The Defense Department’s inspector general has drafted a stinging rebuke of the Pentagon’s struggling effort to recover the remains of missing service members from past wars, concluding the mission lacks the most elemental building blocks for success.

According to a draft report of its investigation obtained by ProPublica, the mission lacks agreed upon goals, objectives and priorities. It lacks a strategic plan and up-to-date policies. It lacks standard operating procedures, a complete centralized database of the missing, and a disinterment plan, among other flaws.

Many of these same issues were also laid out by a ProPublica and NPR investigation earlier this year.

The shortcomings have contributed to a remarkably low number of identifications each year – just 60 in 2013 out of the tens of thousands missing from World War II, Korea and Vietnam — despite about $100 million annually to get the job done.

Defense Secretary Chuck Hagel announced an overhaul in late March of the MIA effort. The current agencies involved in the mission will be consolidated within the next year into a new agency.

The revamped organization will have quite a job ahead of it. The Inspector General also laid out problems with leadership at the main agency involved with the mission, which have yet to be publicly acknowledged by the Pentagon. Complaints from about 50 current and former Joint POW/MIA Accounting Command employees, “paint a picture of long-term leadership and management problems resulting in a hostile and dysfunctional work environment,” the report states.

“If left uncorrected, the problems driving these complaints will be brought into the new Defense agency…hindering mission accomplishment.”

About a dozen former J-PAC employees have told ProPublica that they loved the mission but quit because of leadership issues.

When the Pentagon announced the revamp of the mission this spring, it stressed a structurally flawed system rather than issues regarding individual leaders andsidestepped any questions about accountability. Most of the leaders within the various agencies have been in charge in different positions for decades.

The Inspector General recommended that the Pentagon immediately “take corrective action” on the leadership problems, as well as cut back on staff to eliminate duplicative positions among the various agencies.

In addition to personnel issues, the IG also criticized the Pentagon for lacking defined metrics.

The report says the Pentagon needs to develop a policy to address the nearly 10,000 unidentified servicemembers who have been buried as “unknowns” in American cemeteries around the world. It also calls for realistic prioritization of the 83,000 total MIAs, including “uniform criteria and policies across conflicts to categorize and declare a MIA service member as not likely to be recoverable.” About 50,000 were lost at sea in downed ships or aircraft, making their remains unlikely to be found. Failing to acknowledge that prevents objectives from being set, in both accomplishment and for efforts like collecting family DNA reference samples, the IG said.

“If DoD established policy criteria to make a “non-recoverable” determination, many MIA cases could be re-categorized and the families notified that DoD will no longer actively pursue these cases,” the report states.

The Pentagon can’t make all the changes on its own.

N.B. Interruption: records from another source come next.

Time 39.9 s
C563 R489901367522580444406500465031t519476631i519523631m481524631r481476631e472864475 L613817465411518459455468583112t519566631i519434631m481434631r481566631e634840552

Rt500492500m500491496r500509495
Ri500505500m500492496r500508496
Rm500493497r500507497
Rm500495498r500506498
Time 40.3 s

The law currently requires a body to be found before someone can be taken off the MIA list.

The Pentagon also must figure out when to stop the entire mission. The IG writes that “in the absence of a defined end state and sunset criteria for actively searching for past conflict MIAs, the accounting mission can be expected to continue in perpetuity with ever-diminishing results and ever-increasing difficulty justifying costs.”

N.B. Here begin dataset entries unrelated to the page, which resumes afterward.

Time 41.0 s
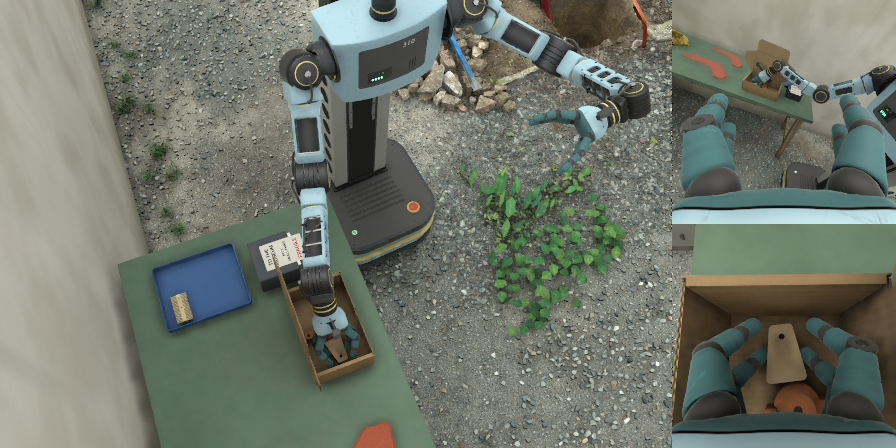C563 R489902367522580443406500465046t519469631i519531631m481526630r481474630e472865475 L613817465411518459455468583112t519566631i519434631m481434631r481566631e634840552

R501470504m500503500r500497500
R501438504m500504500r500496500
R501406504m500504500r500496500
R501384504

In an addendum to the report, under “additional issues,” the inspector general defended J-PAC’s limited use of DNA, which was contrary to what ProPublica and NPR found to be standard practice around the world. The report repeated J-PAC claims that dental and other medical records are often the better and faster source of identification. Outside scientists told ProPublica that while there are limitations to DNA, J-PAC should be using it more.

The Pentagon declined to comment on the report, saying the draft report was “pre-decisional.” A final report, after comments are gathered from all agencies involved, is expected to be publicly released by the end of the month.